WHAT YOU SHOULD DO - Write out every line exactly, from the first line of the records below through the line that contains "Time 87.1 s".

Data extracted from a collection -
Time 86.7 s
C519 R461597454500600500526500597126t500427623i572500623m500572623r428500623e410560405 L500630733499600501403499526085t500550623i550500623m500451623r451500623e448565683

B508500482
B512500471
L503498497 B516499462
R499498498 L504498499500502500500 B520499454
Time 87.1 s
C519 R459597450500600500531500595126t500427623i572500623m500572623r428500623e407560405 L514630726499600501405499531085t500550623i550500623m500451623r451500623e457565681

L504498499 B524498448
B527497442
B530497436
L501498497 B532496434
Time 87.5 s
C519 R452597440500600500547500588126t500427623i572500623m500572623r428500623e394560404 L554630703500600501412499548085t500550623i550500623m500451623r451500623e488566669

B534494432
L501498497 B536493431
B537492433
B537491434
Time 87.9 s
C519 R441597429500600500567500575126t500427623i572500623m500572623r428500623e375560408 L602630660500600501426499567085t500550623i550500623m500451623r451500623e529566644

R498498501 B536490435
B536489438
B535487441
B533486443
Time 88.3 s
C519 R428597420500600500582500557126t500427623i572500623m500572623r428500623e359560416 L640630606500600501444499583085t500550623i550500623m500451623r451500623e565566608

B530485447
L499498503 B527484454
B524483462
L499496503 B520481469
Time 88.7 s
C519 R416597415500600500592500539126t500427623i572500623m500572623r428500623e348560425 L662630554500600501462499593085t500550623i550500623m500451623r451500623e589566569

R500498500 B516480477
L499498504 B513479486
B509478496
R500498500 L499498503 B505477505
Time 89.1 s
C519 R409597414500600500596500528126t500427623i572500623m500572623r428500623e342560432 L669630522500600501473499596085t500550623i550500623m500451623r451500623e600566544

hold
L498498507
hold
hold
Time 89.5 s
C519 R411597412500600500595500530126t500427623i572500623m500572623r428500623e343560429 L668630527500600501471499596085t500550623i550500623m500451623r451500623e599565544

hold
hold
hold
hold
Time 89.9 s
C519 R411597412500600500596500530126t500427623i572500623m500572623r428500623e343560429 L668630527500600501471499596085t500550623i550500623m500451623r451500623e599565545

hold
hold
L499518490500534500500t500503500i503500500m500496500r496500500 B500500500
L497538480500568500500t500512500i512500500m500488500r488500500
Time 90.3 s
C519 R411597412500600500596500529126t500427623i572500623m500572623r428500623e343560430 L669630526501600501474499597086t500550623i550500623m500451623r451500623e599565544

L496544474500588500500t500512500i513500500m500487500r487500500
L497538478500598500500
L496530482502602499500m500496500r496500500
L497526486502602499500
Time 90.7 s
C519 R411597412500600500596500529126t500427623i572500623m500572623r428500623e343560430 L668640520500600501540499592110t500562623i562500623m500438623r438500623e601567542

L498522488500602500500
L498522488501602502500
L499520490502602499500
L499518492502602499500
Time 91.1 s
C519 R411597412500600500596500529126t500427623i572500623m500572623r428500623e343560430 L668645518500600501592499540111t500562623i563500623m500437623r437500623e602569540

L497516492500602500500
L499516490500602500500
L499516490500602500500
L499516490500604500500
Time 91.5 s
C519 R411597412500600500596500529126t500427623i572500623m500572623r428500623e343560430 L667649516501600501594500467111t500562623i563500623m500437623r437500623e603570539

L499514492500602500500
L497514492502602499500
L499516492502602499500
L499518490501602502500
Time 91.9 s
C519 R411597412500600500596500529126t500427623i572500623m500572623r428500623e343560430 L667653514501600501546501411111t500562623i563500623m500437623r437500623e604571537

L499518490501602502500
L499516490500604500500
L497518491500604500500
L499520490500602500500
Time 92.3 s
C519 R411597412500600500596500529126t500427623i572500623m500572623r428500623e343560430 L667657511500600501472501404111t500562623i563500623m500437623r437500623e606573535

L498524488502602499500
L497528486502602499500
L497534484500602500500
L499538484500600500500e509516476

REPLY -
Time 86.7 s
C519 R461597454500600500526500597126t500427623i572500623m500572623r428500623e410560405 L500630733499600501403499526085t500550623i550500623m500451623r451500623e448565683

B508500482
B512500471
L503498497 B516499462
R499498498 L504498499500502500500 B520499454
Time 87.1 s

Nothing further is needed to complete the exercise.